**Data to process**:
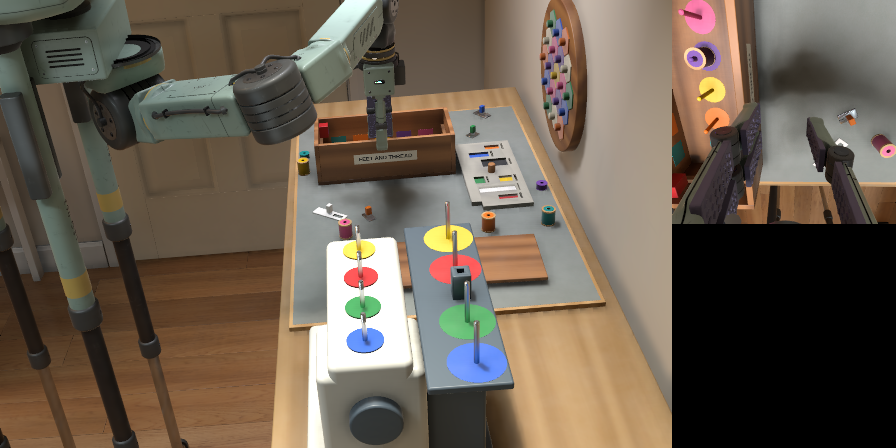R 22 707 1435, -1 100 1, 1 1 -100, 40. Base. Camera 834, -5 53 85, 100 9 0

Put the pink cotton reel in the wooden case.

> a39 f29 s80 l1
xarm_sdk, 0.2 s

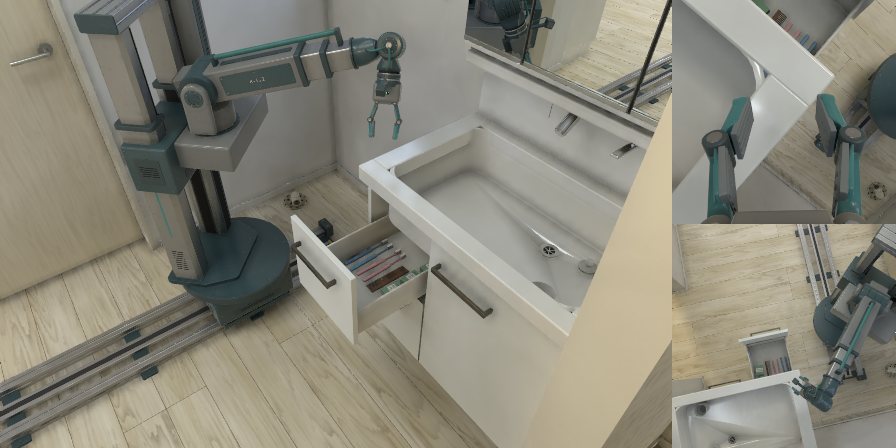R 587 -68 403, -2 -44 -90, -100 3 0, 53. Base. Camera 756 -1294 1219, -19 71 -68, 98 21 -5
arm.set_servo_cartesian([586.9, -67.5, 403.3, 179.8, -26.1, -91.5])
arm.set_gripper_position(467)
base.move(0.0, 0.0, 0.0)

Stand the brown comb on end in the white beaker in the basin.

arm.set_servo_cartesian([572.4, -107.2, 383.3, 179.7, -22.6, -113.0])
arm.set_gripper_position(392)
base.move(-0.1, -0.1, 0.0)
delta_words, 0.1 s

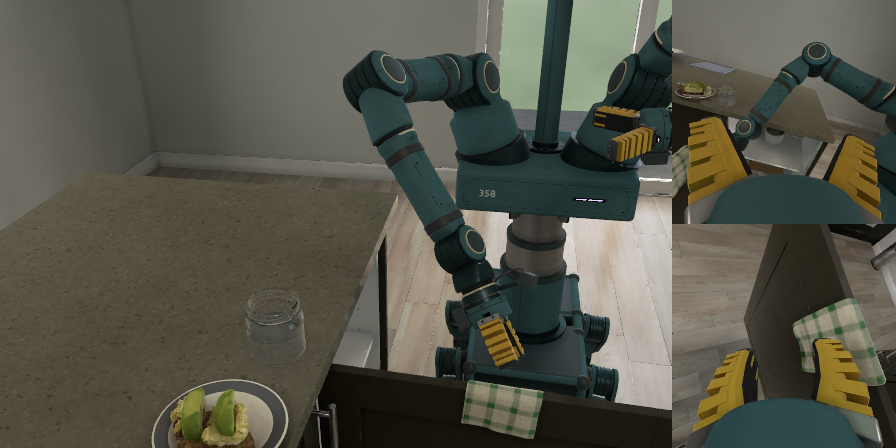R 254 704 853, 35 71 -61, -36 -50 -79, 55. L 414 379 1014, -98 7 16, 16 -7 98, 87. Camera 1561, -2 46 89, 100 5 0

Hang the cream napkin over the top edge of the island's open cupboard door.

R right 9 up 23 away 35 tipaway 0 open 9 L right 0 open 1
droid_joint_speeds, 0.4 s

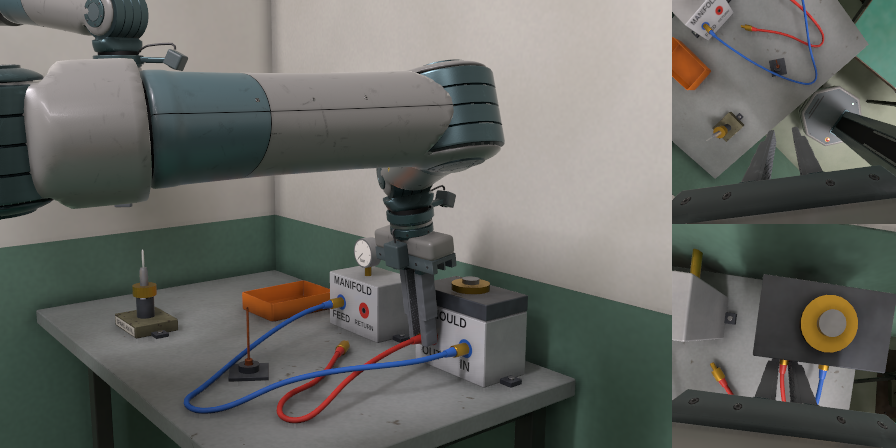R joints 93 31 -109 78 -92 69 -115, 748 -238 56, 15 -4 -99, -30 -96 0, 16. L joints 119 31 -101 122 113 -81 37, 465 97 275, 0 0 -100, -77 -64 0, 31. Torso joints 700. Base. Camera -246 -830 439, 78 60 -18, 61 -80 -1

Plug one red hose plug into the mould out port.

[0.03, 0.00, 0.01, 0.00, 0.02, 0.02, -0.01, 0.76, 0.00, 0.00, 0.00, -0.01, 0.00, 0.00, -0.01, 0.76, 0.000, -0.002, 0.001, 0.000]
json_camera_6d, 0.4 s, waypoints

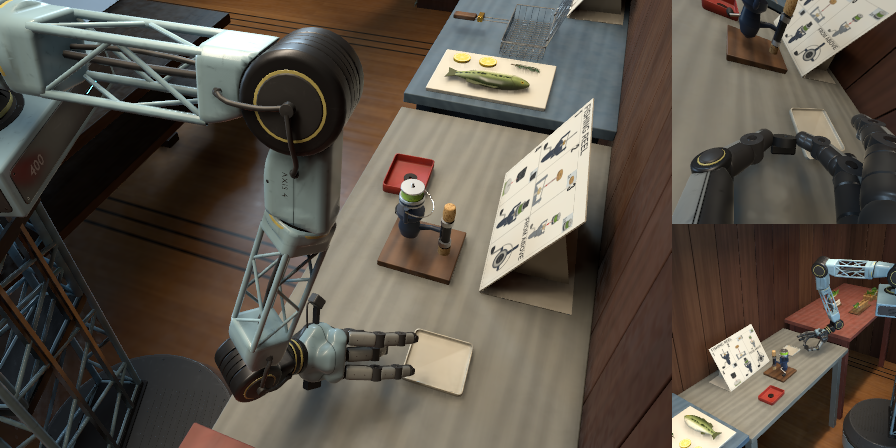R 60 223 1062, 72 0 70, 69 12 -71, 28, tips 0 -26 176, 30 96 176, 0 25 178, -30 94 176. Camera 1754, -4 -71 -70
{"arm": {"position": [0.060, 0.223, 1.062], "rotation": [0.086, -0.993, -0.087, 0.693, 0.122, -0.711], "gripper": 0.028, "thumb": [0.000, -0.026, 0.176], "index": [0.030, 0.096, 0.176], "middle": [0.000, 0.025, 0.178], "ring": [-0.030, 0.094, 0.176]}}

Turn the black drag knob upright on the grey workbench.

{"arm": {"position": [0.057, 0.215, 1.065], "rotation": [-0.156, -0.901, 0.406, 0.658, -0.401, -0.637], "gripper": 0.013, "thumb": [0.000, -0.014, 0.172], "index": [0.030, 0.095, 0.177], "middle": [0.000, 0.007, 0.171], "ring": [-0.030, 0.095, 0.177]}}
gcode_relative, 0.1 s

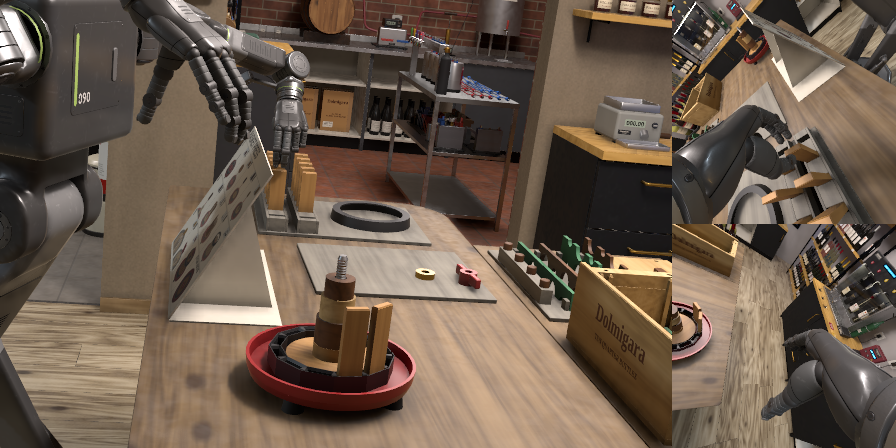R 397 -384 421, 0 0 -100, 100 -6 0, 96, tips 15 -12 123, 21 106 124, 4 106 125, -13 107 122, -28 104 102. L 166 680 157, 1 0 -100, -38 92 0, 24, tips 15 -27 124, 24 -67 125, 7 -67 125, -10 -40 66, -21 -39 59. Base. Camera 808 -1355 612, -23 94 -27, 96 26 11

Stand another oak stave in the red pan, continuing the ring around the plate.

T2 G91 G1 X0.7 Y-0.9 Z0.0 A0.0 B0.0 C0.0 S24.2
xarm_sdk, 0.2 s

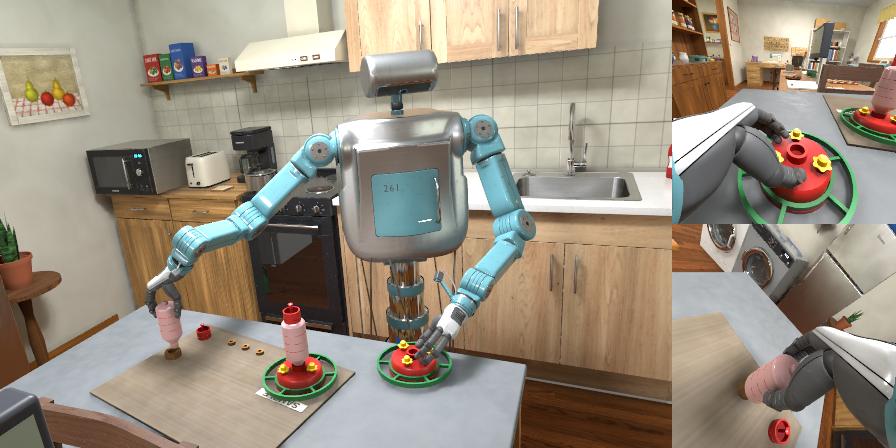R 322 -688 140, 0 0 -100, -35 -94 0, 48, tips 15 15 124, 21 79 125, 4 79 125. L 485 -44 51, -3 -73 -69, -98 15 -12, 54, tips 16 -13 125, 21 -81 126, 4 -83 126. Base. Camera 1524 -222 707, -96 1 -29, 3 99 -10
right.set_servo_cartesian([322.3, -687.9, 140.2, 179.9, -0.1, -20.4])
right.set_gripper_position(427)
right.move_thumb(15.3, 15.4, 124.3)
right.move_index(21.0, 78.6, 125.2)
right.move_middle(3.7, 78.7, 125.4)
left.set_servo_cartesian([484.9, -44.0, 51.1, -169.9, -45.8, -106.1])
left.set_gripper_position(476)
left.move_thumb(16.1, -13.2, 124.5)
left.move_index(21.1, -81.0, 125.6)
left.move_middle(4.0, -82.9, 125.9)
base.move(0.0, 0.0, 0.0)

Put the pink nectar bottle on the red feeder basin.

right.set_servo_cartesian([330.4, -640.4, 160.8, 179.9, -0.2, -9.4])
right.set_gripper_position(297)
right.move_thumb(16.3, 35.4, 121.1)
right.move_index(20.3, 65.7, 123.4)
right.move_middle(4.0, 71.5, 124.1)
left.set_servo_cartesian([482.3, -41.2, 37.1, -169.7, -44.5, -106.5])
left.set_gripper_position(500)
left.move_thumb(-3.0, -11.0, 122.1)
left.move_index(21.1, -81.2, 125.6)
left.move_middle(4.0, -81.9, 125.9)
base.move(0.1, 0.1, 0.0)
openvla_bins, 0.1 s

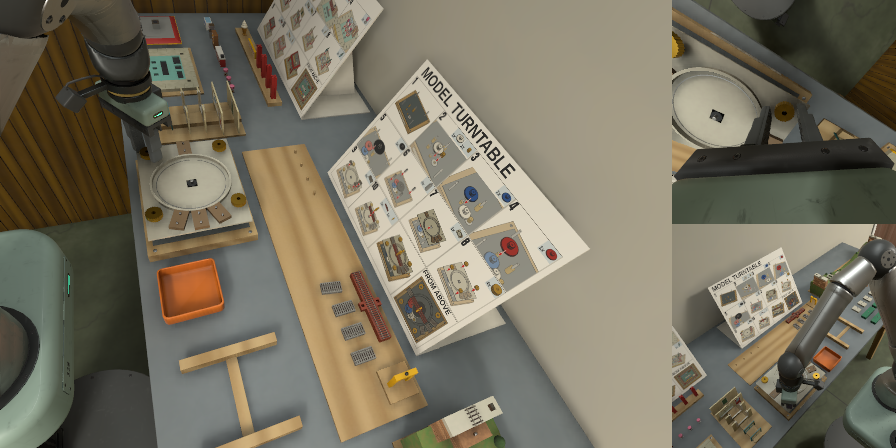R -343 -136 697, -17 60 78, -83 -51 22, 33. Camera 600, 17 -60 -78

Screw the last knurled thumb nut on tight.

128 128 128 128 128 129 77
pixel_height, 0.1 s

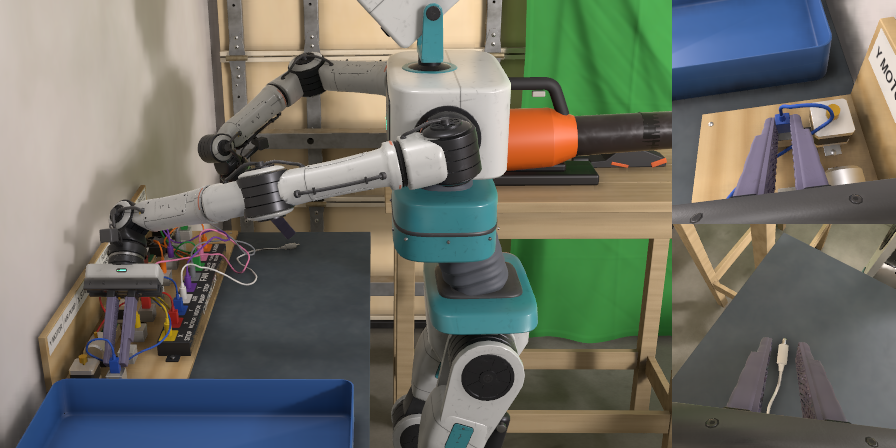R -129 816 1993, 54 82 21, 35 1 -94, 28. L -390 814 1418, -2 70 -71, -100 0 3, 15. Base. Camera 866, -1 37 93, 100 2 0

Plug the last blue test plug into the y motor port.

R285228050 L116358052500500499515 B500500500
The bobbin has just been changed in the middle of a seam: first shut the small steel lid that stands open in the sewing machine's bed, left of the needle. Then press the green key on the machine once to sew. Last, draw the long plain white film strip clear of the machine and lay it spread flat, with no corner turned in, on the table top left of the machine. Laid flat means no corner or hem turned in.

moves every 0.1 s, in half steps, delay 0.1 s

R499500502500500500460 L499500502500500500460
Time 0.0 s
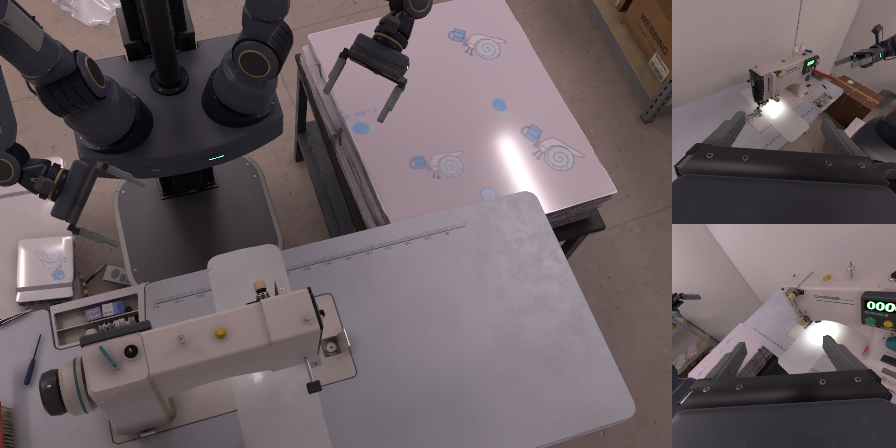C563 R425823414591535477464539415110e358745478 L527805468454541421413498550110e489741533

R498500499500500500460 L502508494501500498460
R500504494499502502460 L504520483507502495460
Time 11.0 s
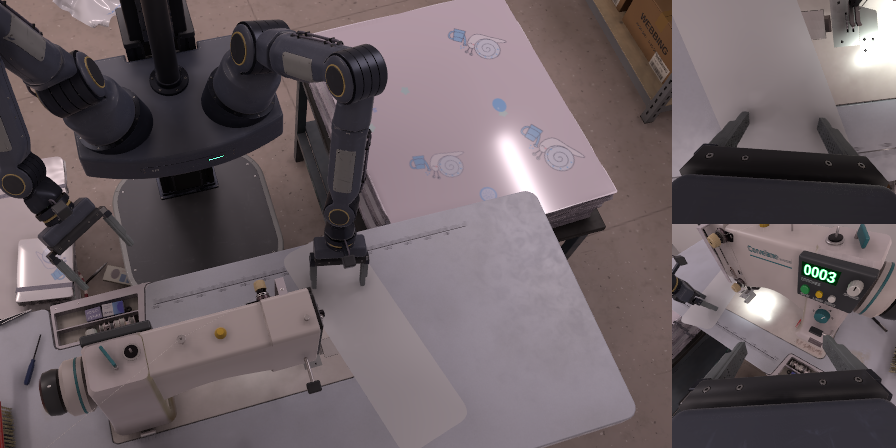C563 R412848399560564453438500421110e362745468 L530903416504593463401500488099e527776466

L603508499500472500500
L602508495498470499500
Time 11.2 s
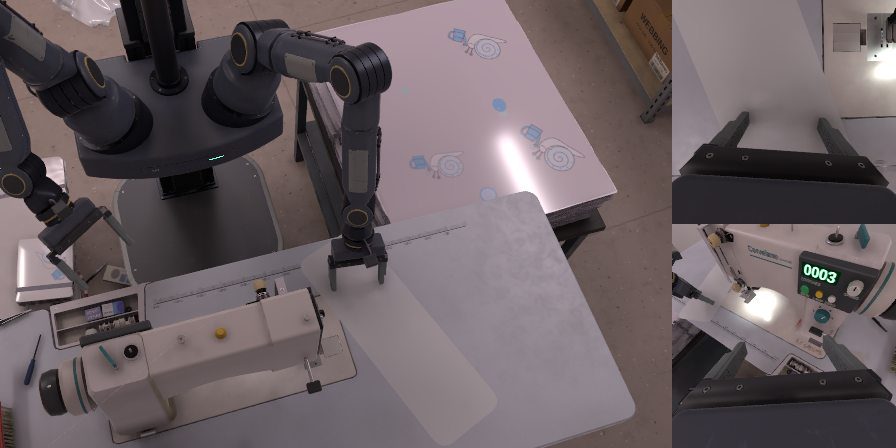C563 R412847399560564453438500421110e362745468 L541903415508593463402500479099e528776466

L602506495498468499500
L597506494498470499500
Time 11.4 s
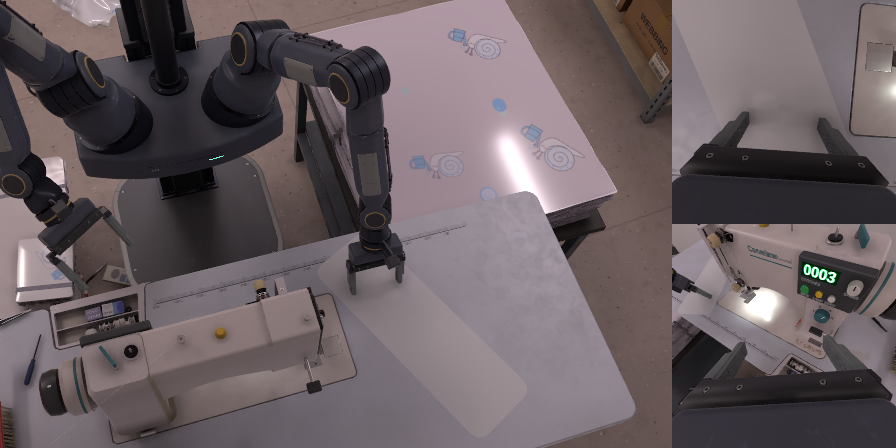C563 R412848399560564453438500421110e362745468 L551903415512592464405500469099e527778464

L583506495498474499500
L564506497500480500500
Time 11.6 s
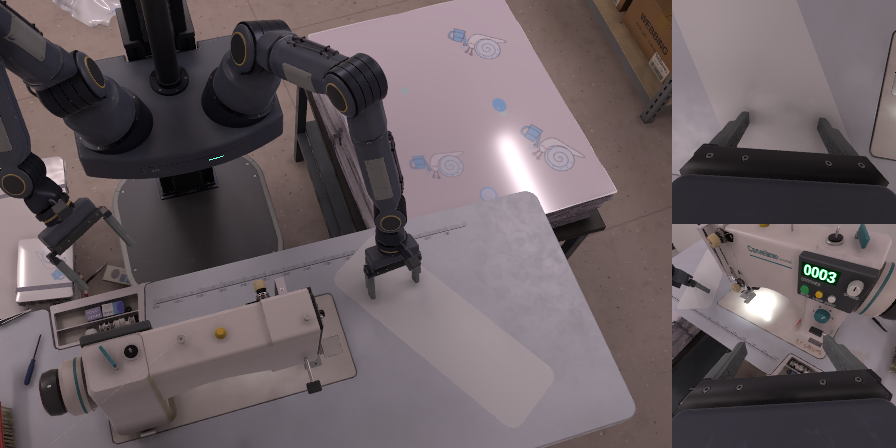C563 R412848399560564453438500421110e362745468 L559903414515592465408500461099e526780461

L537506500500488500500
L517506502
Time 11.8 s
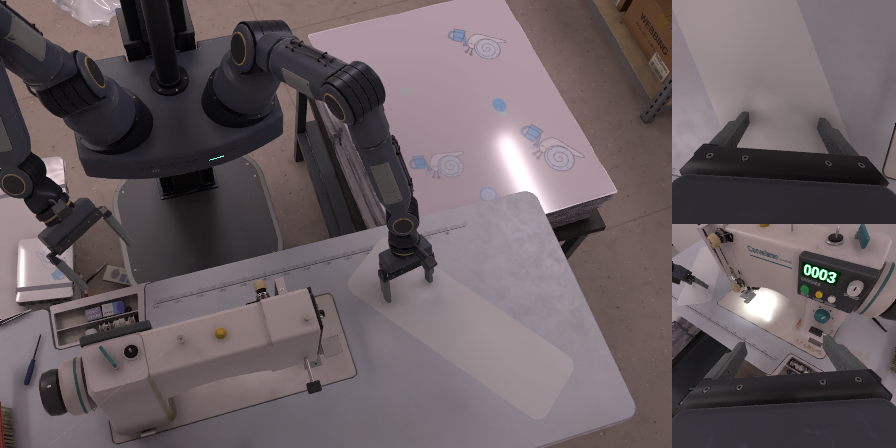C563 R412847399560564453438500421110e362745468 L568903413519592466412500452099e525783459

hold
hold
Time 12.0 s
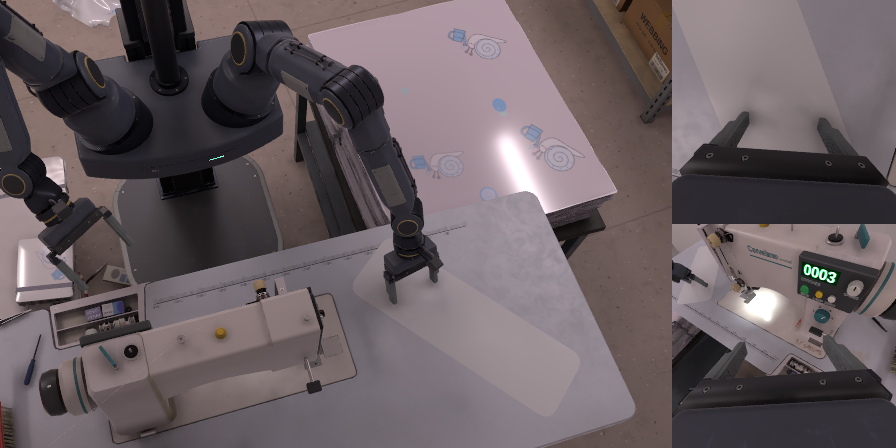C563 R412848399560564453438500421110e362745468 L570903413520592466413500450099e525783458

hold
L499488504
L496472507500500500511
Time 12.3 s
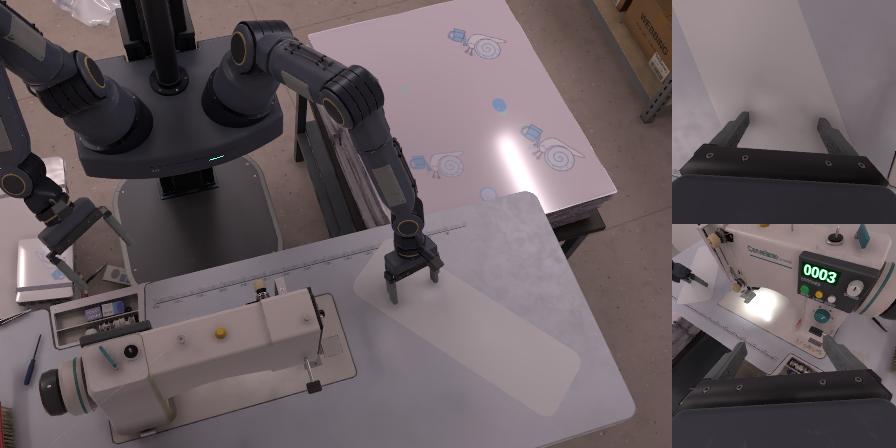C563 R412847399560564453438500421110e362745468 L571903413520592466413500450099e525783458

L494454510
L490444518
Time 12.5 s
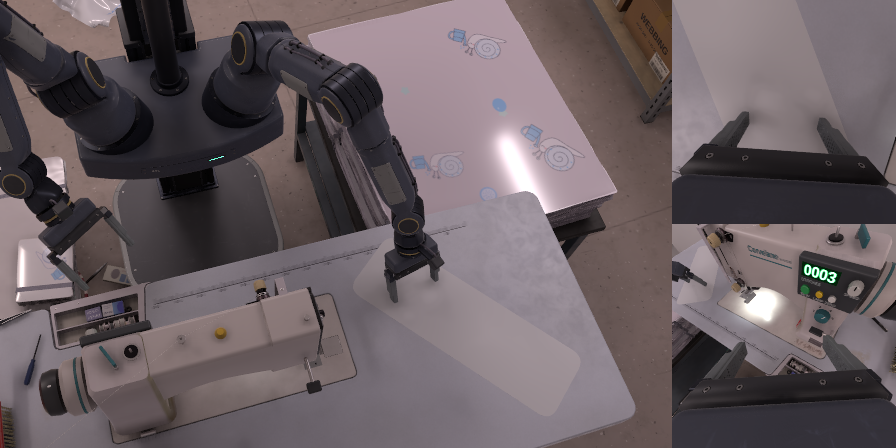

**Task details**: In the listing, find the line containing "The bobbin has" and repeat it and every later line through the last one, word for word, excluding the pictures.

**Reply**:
The bobbin has just been changed in the middle of a seam: first shut the small steel lid that stands open in the sewing machine's bed, left of the needle. Then press the green key on the machine once to sew. Last, draw the long plain white film strip clear of the machine and lay it spread flat, with no corner turned in, on the table top left of the machine. Laid flat means no corner or hem turned in.

moves every 0.1 s, in half steps, delay 0.1 s

R499500502500500500460 L499500502500500500460
Time 0.0 s
C563 R425823414591535477464539415110e358745478 L527805468454541421413498550110e489741533

R498500499500500500460 L502508494501500498460
R500504494499502502460 L504520483507502495460
Time 11.0 s
C563 R412848399560564453438500421110e362745468 L530903416504593463401500488099e527776466

L603508499500472500500
L602508495498470499500
Time 11.2 s
C563 R412847399560564453438500421110e362745468 L541903415508593463402500479099e528776466

L602506495498468499500
L597506494498470499500
Time 11.4 s
C563 R412848399560564453438500421110e362745468 L551903415512592464405500469099e527778464

L583506495498474499500
L564506497500480500500
Time 11.6 s
C563 R412848399560564453438500421110e362745468 L559903414515592465408500461099e526780461

L537506500500488500500
L517506502
Time 11.8 s
C563 R412847399560564453438500421110e362745468 L568903413519592466412500452099e525783459

hold
hold
Time 12.0 s
C563 R412848399560564453438500421110e362745468 L570903413520592466413500450099e525783458

hold
L499488504
L496472507500500500511
Time 12.3 s
C563 R412847399560564453438500421110e362745468 L571903413520592466413500450099e525783458

L494454510
L490444518
Time 12.5 s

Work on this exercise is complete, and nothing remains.